1

When I try to google this, all I find is stuff about getting and setting the stack limit, such as -[NSThread stackSize], but that's NOT what I want. I want to know how much memory is in actually in use on the stack in the current thread, or equivalently how much stack space remains available.

I'm hoping to figure out a stack overflow in a crash report submitted by a user. In my previous experience, a stack overflow has usually been caused by an infinite recursion, but not this time. So I'm wondering if some of my C++ functions are really using a heck of a lot more stack space than they should.


A comment suggested that I get the stack pointer at the start of the thread, and compare its value later. I happened across the question Print out value of stack pointer. It has several answers:

  1. (The accepted answer) Take the address of a local variable.
  2. Use a little assembly language to get the value of the stack pointer register.
  3. Use the function __builtin_frame_address(0) in GCC or Clang.

I tried those techniques (Apple Clang, macOS 11.2). Methods 2 and 3 produced similar results, but method 1 produced absurdly different results. For one thing, method 1 gives values that increase as you go deeper into a call chain, while the others give values that decrease. What's up with this, are there two different kinds of stacks?

JWWalker
  • 22,385
  • 6
  • 55
  • 76
  • Not tested, but can you `pthread_attr_getstack()` and compare to the current value of the stack pointer? – Nate Eldredge Feb 12 '21 at 01:10
  • Or you could save the value of the stack pointer in thread-local storage when the thread is first started, and compare with it later. – Nate Eldredge Feb 12 '21 at 01:11
  • @NateEldredge, I tried `pthread_attr_getstack` and it returned NULL as the stackaddr parameter, and no error. That does not make any sense to me. – JWWalker Feb 12 '21 at 22:11
  • Perhaps it only returns a value previously set by `pthread_attr_setstack`. Too bad. – Nate Eldredge Feb 12 '21 at 22:22
  • 2
    Stacks on x86 and arm64 grow down, and no, there are not two kinds. If Method #1 is showing numbers that go up, then either something is wrong with your test code, or compiler optimizations are affecting it. Can you show your test case? – Nate Eldredge Feb 13 '21 at 18:26
  • 1
    @NateEldredge You're right, it was a compiler setting: Address Sanitizer (ASAN) with the option "detect use of stack after return" causes the strange values from method #1. – JWWalker Feb 15 '21 at 21:40
  • Ah that makes sense, it probably "poisons" pointers to local variables after the function returns, since it would be an error to use such a pointer. – Nate Eldredge Feb 15 '21 at 21:43

1 Answers1

2

If you are trying to do that, I guess you want to know how much memory are you using to guess the optimum number of threads you can create of some kind.

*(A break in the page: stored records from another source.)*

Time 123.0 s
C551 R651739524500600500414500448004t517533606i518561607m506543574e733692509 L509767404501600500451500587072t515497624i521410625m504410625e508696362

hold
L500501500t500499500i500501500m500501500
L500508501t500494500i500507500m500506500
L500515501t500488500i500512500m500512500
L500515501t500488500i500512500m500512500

The answer is not easy, as you normally don't have access to the stack pointer. But I'll try to devise a solution for you that will not require to access the stack pointer, while it requires to use a global variable per thread.

The idea is to force a parameter to be in the stack. Even if the ABI in your system uses register to pass parameters, if you save the address of a parameter (the actual parameter variable) into some local variable, and then after that you call a function, that takes a parameter (the type doesn't matter, as you are going to use it's address to compare both):

static char *initial_stack_pseudo_addr;

size_t save_initial_stack(char dumb)
{
    /* the & operator forces dumb to be implemented in the stack */
    initial_stack_pseudo_addr = &dumb;
}

size_t how_much_stack(int dumb)
{
    return initial_stack_pseudo_addr - &dumb;
}

So when you start the thread, you call save_initial_stack(0);. When you want to know how much stack you have consumed, just can do the following:

    size_t stack_size = how_much_stack(0);
    printf("at this point I have %zi bytes of stack\n", stack_size);

Basically, what you have done is to calculate how many bytes are between the address of the local parameter of the call to save_initial_stack() to the address of the local parameter of the call you do now to get the stack size. This is approximate, but the stack changes too quick to have a precise idea.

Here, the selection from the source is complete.